Photo from tennesseewilliamsbiography.com
According to New Yorker drama critic John Lahr, Tennessee Williams’ playwriting ran contrary to Hollywood’s version of America as a land “where right and wrong were clear, progress was certain, and goodness prevailed.” Lahr’s extensive biography, Tennessee Williams: Mad Pilgrimage of the Flesh (W.W. Norton), focuses on Williams’ work in the theater, and the ways in which his plays were emotional if not usually factual autobiographies.

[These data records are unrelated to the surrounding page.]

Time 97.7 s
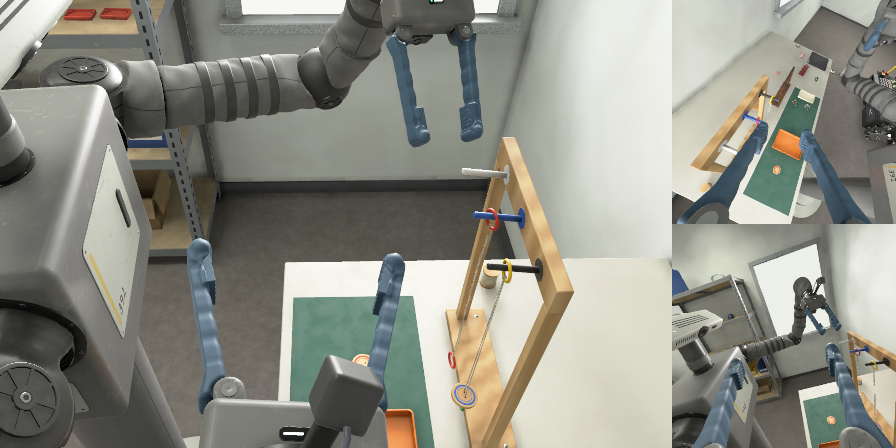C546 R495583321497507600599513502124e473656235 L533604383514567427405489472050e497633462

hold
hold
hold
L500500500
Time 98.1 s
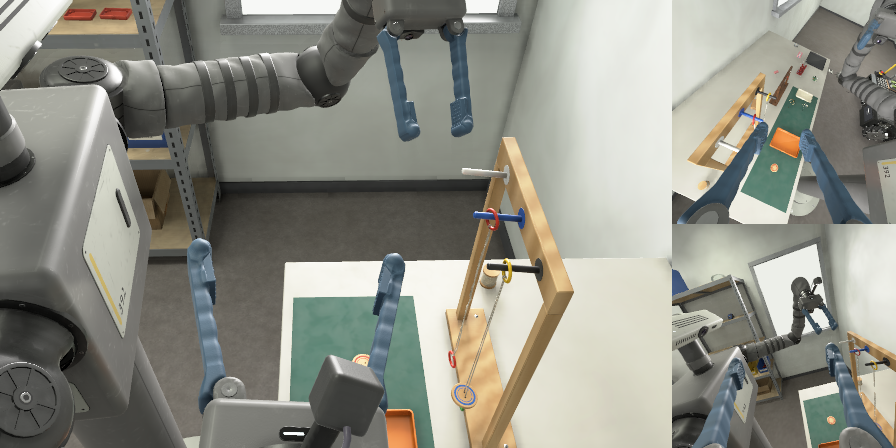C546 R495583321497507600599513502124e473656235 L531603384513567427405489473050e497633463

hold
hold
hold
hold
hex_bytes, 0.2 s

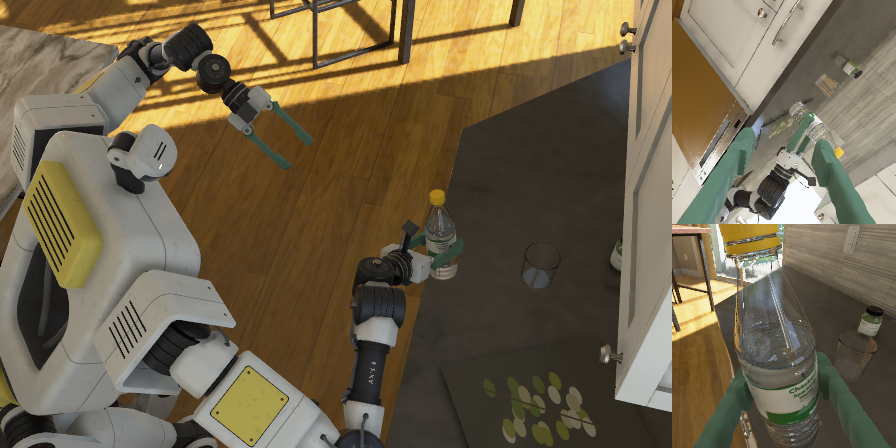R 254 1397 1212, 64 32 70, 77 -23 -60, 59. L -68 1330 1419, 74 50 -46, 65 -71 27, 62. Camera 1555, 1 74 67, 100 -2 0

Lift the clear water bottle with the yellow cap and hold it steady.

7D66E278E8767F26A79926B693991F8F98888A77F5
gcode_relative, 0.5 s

Some pages are devoted to the plays filmed by Hollywood, starting with The Glass Menagerie (1950). The emotional-sexual tangles of Williams’ characters, and what Lahr calls his romantic pessimism, were rough sailing against Hollywood’s strict Production Code. The censors smelled incest in Glass Menagerie’s story of a troubled family, a charge that incensed Williams.

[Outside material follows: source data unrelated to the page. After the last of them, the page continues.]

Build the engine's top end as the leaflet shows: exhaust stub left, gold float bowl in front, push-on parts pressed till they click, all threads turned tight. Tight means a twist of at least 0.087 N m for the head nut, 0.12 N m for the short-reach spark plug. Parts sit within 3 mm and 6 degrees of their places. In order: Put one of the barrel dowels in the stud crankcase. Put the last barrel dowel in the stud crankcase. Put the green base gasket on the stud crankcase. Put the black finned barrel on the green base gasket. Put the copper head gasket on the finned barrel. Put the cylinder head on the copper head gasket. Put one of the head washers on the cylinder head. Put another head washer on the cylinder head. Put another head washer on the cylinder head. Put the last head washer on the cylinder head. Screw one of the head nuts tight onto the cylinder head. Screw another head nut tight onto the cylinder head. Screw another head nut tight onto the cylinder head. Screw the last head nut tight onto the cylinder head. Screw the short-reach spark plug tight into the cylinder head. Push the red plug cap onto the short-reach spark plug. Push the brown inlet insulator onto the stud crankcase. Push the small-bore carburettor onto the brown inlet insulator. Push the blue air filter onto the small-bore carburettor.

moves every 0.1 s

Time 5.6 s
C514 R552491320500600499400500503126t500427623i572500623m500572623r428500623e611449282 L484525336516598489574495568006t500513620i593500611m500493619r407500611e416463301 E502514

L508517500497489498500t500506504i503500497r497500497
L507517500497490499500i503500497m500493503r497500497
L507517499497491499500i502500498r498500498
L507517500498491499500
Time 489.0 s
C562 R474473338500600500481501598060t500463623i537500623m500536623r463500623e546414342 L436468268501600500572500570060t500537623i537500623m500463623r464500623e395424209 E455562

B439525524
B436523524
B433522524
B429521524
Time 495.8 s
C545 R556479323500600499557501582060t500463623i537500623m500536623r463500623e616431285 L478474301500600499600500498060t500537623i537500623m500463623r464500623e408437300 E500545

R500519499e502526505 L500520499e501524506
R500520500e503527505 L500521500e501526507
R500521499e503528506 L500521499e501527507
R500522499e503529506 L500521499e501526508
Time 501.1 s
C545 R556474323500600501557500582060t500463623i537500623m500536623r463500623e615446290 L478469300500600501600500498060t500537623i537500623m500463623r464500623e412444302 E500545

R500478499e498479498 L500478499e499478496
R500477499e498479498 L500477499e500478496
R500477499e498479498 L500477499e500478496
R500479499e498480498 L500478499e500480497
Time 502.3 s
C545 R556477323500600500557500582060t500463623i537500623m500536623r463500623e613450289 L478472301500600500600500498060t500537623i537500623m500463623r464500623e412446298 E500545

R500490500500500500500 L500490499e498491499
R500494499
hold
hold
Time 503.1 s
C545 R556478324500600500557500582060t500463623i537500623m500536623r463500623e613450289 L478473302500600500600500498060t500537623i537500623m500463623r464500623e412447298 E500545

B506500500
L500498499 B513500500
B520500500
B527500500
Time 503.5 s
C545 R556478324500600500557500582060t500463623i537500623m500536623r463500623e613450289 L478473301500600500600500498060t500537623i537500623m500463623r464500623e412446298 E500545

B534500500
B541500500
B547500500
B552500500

With A Streetcar Named Desire (1951), Williams had an ally in director Elia Kazan, who had helmed the play in New York. Rejecting the Production Code Authority’s condemnation of the screenplay as “sordid and morbid,” Kazan argued that the story was “completely moral…It ran two years and family after family came to see it.” The censors especially objected to the rape scene, which had made the play a sensation on Broadway. Kazan and Williams balked at cutting it.
But a creative way around the problem was found. Kazan’s brilliant staging and editing mollified writer and censor; his crosscutting and close-ups “conveyed the idea of rape without actually showing it.” The film might also have improved the play by empowering the abused wife at the story’s conclusion.
Although Lahr doesn’t explore the cinematic legacy in depth, the characters Williams created that continue to haunt the popular imagination became familiar more from their film adaptations than their stage productions.